KBC, Santander near Polish Kredyt Bank deal - sources

WARSAW (Reuters) - Belgian bancassurance group KBC KBC.BR is close to finalising long-running discussions to sell Polish lender Kredyt Bank BKRE.WA to Spain's Banco Santander SAN.MC just after completing the sale of its Polish insurance unit, sources said.

A woman walks past the logo of Belgian banking and insurance group KBC in Leuven September 21, 2011. REUTERS/Francois Lenoir

KBC, which owns 80 percent in Kredyt Bank, has been reported to be in talks with Santander, the European Union’s largest lender, for several months as part of a series of spinoffs required by European Union regulators.

“The groups have intensified talks recently and are closing in on the sale,” a source with knowledge of the matter said.

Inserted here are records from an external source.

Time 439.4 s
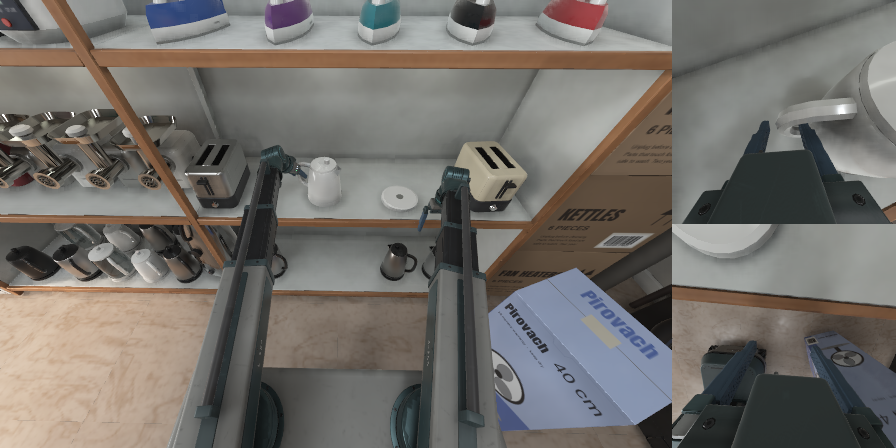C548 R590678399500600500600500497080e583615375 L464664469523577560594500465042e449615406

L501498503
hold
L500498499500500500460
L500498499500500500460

Another source confirmed that the pace of talks has picked up.

“Santander has polished up its offer and I would not be surprised if it were clinched within days,” the person said.

KBC and Santander declined to comment.

Santander’s Chairman Emilio Botin said last week “There have been conversations with a bank in Poland,” but did not elaborate.

KBC and Kredyt Bank, which has a market capitalisation of 3.26 billion zlotys (655.73 million pounds), will publish their fourth-quarter results on Thursday.

Santander aims to become one of Poland's top three banks after snapping up the country's No. 5 lender, Bank Zachodni WBK BZWB.WA for 15.9 billion zlotys last year.

KBC received 7 billion euros $9.3 billion (5.8 billion pound) in state aid during the 2008-09 financial crisis. Last month it agreed to sell Poland’s No.2 insurer Warta to Germany’s No.3 insurance company Talanx for 770 million euros.

Besides Kredyt Bank, the Belgian group still has to sell its relatively small German business, a diamond bank unit in Antwerp and its operations in Serbia and Russia.

It has already sold its private banking arm to Qatar-backed Precision Group, its British brokerage Peel Hunt, its Asian derivatives operations as well as Belgian insurance and bank units Fidea and Centea.

Proceeds from these sales helped it pay back 500 million euros to the Belgian federal state at the end of 2011.